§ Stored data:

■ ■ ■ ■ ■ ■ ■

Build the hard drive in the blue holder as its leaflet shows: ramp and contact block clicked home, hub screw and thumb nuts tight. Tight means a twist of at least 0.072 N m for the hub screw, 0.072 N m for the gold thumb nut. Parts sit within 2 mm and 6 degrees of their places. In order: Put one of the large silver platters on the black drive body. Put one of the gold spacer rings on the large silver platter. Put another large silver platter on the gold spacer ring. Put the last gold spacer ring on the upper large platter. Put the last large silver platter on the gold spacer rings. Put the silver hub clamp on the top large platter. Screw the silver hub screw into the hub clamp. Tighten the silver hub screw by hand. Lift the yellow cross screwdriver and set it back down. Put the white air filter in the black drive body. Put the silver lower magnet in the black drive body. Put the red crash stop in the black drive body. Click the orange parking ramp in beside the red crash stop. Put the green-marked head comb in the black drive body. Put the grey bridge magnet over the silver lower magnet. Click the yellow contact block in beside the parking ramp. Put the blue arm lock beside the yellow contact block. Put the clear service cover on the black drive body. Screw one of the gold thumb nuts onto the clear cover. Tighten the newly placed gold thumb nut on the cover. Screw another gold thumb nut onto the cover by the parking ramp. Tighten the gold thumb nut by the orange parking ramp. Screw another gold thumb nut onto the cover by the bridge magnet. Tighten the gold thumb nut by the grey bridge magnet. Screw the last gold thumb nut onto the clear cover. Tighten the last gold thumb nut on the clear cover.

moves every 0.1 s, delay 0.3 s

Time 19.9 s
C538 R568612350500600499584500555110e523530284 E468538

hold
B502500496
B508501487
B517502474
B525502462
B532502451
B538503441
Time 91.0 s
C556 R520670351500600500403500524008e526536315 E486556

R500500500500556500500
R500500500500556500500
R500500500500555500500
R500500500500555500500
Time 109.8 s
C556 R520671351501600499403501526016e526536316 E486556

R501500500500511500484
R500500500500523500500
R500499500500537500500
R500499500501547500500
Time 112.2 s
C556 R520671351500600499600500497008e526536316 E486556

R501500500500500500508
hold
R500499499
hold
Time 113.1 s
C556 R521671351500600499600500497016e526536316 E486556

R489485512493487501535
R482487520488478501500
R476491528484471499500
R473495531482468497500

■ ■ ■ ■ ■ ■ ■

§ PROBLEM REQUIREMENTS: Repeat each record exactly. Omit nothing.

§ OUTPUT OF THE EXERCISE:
Build the hard drive in the blue holder as its leaflet shows: ramp and contact block clicked home, hub screw and thumb nuts tight. Tight means a twist of at least 0.072 N m for the hub screw, 0.072 N m for the gold thumb nut. Parts sit within 2 mm and 6 degrees of their places. In order: Put one of the large silver platters on the black drive body. Put one of the gold spacer rings on the large silver platter. Put another large silver platter on the gold spacer ring. Put the last gold spacer ring on the upper large platter. Put the last large silver platter on the gold spacer rings. Put the silver hub clamp on the top large platter. Screw the silver hub screw into the hub clamp. Tighten the silver hub screw by hand. Lift the yellow cross screwdriver and set it back down. Put the white air filter in the black drive body. Put the silver lower magnet in the black drive body. Put the red crash stop in the black drive body. Click the orange parking ramp in beside the red crash stop. Put the green-marked head comb in the black drive body. Put the grey bridge magnet over the silver lower magnet. Click the yellow contact block in beside the parking ramp. Put the blue arm lock beside the yellow contact block. Put the clear service cover on the black drive body. Screw one of the gold thumb nuts onto the clear cover. Tighten the newly placed gold thumb nut on the cover. Screw another gold thumb nut onto the cover by the parking ramp. Tighten the gold thumb nut by the orange parking ramp. Screw another gold thumb nut onto the cover by the bridge magnet. Tighten the gold thumb nut by the grey bridge magnet. Screw the last gold thumb nut onto the clear cover. Tighten the last gold thumb nut on the clear cover.

moves every 0.1 s, delay 0.3 s

Time 19.9 s
C538 R568612350500600499584500555110e523530284 E468538

hold
B502500496
B508501487
B517502474
B525502462
B532502451
B538503441
Time 91.0 s
C556 R520670351500600500403500524008e526536315 E486556

R500500500500556500500
R500500500500556500500
R500500500500555500500
R500500500500555500500
Time 109.8 s
C556 R520671351501600499403501526016e526536316 E486556

R501500500500511500484
R500500500500523500500
R500499500500537500500
R500499500501547500500
Time 112.2 s
C556 R520671351500600499600500497008e526536316 E486556

R501500500500500500508
hold
R500499499
hold
Time 113.1 s
C556 R521671351500600499600500497016e526536316 E486556

R489485512493487501535
R482487520488478501500
R476491528484471499500
R473495531482468497500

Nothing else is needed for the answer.